As data pours out from the detector, it passes through the DAQ and ends up being written to disk in the "online" format. Through various transfer scripts, these files make their way to the /data/lbnedaq/data/transferred_files/ area which can be seen from the lbne35t-gateway02 machine (technically, the files in this directory are actually hard links to the real files.) From here, these data files can be seen and processed by the nearline scripts.

Stage 2: Nearline Processing

The nearline processing currently takes place on the lbne35t-gateway02 machine, where data is processed as it appears in temporary storage directory /data/lbnedaq/data/transferred_files/. The main script is ProcessNewFiles.sh (described below) which is run as a cron jobs every 5 minutes. This script looks for new files (older than 10 minutes) that either haven't already been processed or aren't currently being processed, and for each file it finds, it fire up another script ProcessSingleFile.sh (described below) that handles running the nearline processing job over this file. ProcessNewFiles will stop adding ProcessSingleFile jobs when either it runs out of new unprocessed files, or it hits a self imposed max number of jobs allowed to run on one machine at a time (depending on the conditions of the machine, this number is typically less than the number of available CPU cores - currently on the lbne35t-gateway02 machine it is set to 4.) The ProcessSingleFile script is extremely simple. All it does is set up the appropriate LArSoft offline environment and run the nearline processing job(s) over the input file found by ProcessNewFiles. The output of this job is a single root file which contains the histograms representing the computed nearline metrics from that input file. Note, each input file represents the data from one subrun so one set of nearline metrics is generated for each subrun.
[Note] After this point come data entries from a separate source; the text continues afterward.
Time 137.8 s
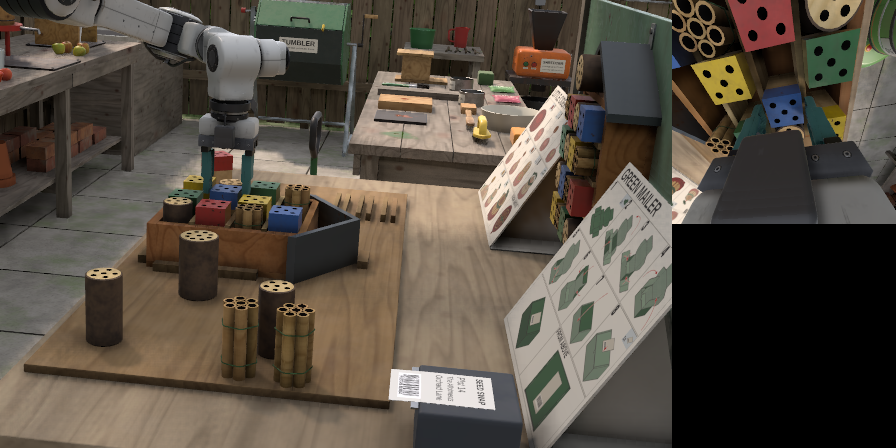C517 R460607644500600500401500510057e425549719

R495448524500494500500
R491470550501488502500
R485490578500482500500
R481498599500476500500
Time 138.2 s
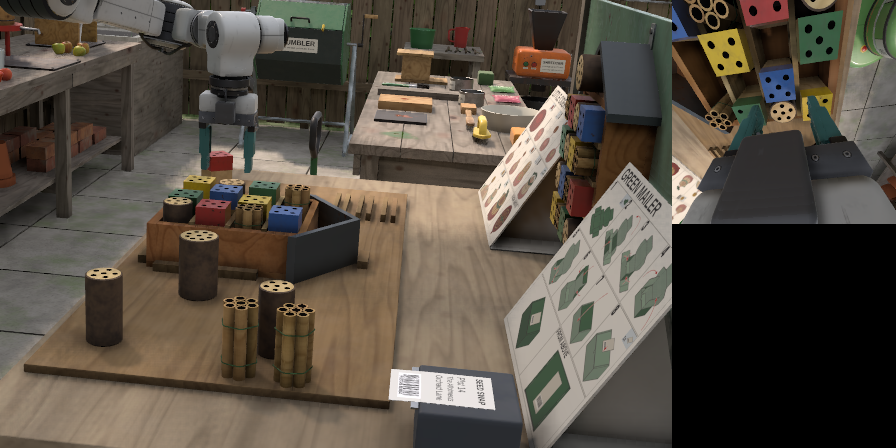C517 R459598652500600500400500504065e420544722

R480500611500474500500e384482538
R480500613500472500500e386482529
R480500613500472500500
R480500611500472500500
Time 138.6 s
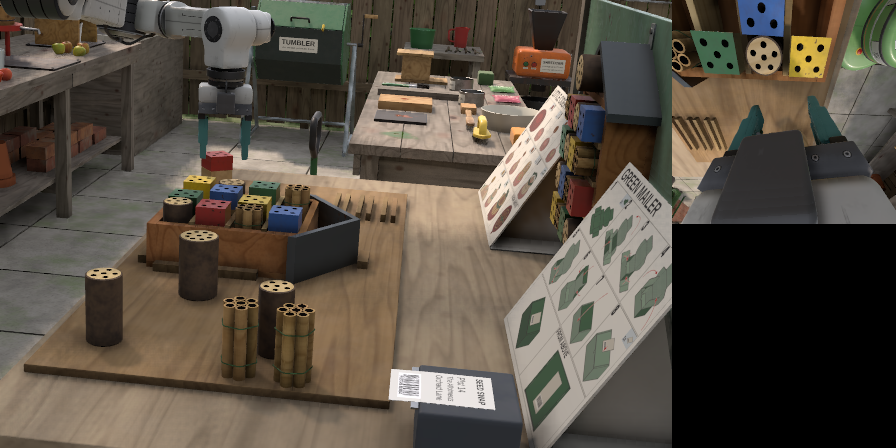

Stage 3: Data Transfer and Storage

Data is stored in the directory /lbne/data2/users/lbnedaq/nearline for the regular nearline output files, and /lbne/data2/users/lbnedaq/nearline_evd for the event display output files. The structure within that directory is as follows:

~/{LArSoft version - ex: v04_32_01}/{big run number - ex: 006}/{small run number - ex: 006938}/

Each of these directories represents the output from one runs's worth of processing, and these directories can be seen from the dunegpvms (at least some of them anyway.) There are several types of files that you will find in these directories:

  • *.LOCK or *.DONE files: files with zero size used to indicate to any scripts running that processing for a particular subrun is either currently in progress or finished
  • *.log files: text output from running ProcessSingleFile.sh (currently suppressed since the text output is big, so you won't see these files.)
  • *.root files: root output from processing data

Lastly, there is a script running on the gateway02 machine called CleanupNearlineFiles.sh that deletes files from stalled or failed jobs.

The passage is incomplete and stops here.